The figure at right illustrates what happens. A key point is that the flux from the rotating magnet does not itself rotate, but the total flux nevertheless moves with the magnet, which is all that is necessary for it to be cut by both the plates, effectively contra-rotating. The net result is that although the conducting path through the magnet does not contribute to the emf, a cross-section of the entire flux is utilised as it cuts both the top and base plates, thereby generating the maximum possible total emf. The function of the magnet in this case is to provide a conductive connection between the two plates and to move the entire field in such a way that the two plates have unipolar emfs induced in them caused by their contra-rotations.

The addition of the second magnet does nothing more than make the device mechanically balanced. The emf's from both magnets are effectively in parallel. Once again, the friction was too great to see any movement when 20 Amp current pulses were applied, but the design shows some promise as a homopolar generator capable of extracting the maximum possible emf, by exploiting a complete cross-section of the flux emanating from the magnets.

Flux management by differential shielding

Radial field between magnets

No emf produced by spinning the wire

The arrangment in the photo at left shows two magnets mounted in a fixture with like poles facing. This creates a radial field which is mapped convincingly by an array of copper nails mounted in a row/column pattern of holes in a plastic sheet. Each nail has a steel wire segment cemented to it which rotates the nails so that the segments line up with the field.

Curl(e) is zero for this loop when rotated

A copper wire 'armature' is mounted between the two magnets. Because the field is radial, it cuts each lobe of the loop in the same sense and the two induced emf's are in parallel. In fact it will not produce an emf if spun around manually because no matter how ingenious the design, the Curl(e) = 0 dictum for the closed loop will apply. This is not obvious but is easier to visualise with the aid of the diagram at left. It shows two magnets producing between them a radial field, (the red lines). The single-lobe conducting loop (blue), rotates about its axis which coincides with the axes of the magnets. The flux enters this looop via the two radial segments, inducing emf's which sum in the direction of the arrows. It exits via the only vertical segment, producing an emf which opposes the other two. The vertical segment clearly cuts the exiting flux at a much faster rate then the radial ones cut the entering flux. This doesn't seem to square with the idea that if the flux-in is equal to the flux-out, then the net induced emf is zero. The catch there is that the flux density as opposed to the total flux, decreases from a maximum at the centre of the magnets in such a way that the emf induced in the fast-moving vertical segment is in fact equal and opposite to that induced in the radial segments. If the angular velocity is ω, then the tangential velocity of the vertical segment is proportional to the length of the radial segment. The flux density must therefore decrease in the same proportion to satisfy the Curl (e)= zero condition, regardless of the loop dimensions.

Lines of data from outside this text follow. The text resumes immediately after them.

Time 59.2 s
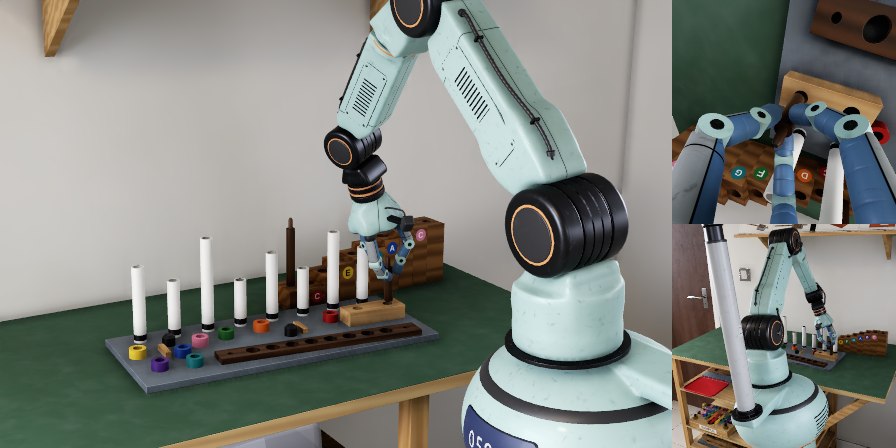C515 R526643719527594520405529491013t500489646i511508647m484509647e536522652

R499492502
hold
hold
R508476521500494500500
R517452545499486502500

In other words The fact that a loop rotating through a radially symmetrical field produces no emf, can be attributed to the fact that the flux density is inversely proportional to the radius, exactly compensating for the increasing tangential velocity of the vertical loop as the radius of the loop is increased. The other interpretation is that since there is no change in either the magnitude or direction of the flux intersected by the loop as it rotates, there will be no net emf induced in it.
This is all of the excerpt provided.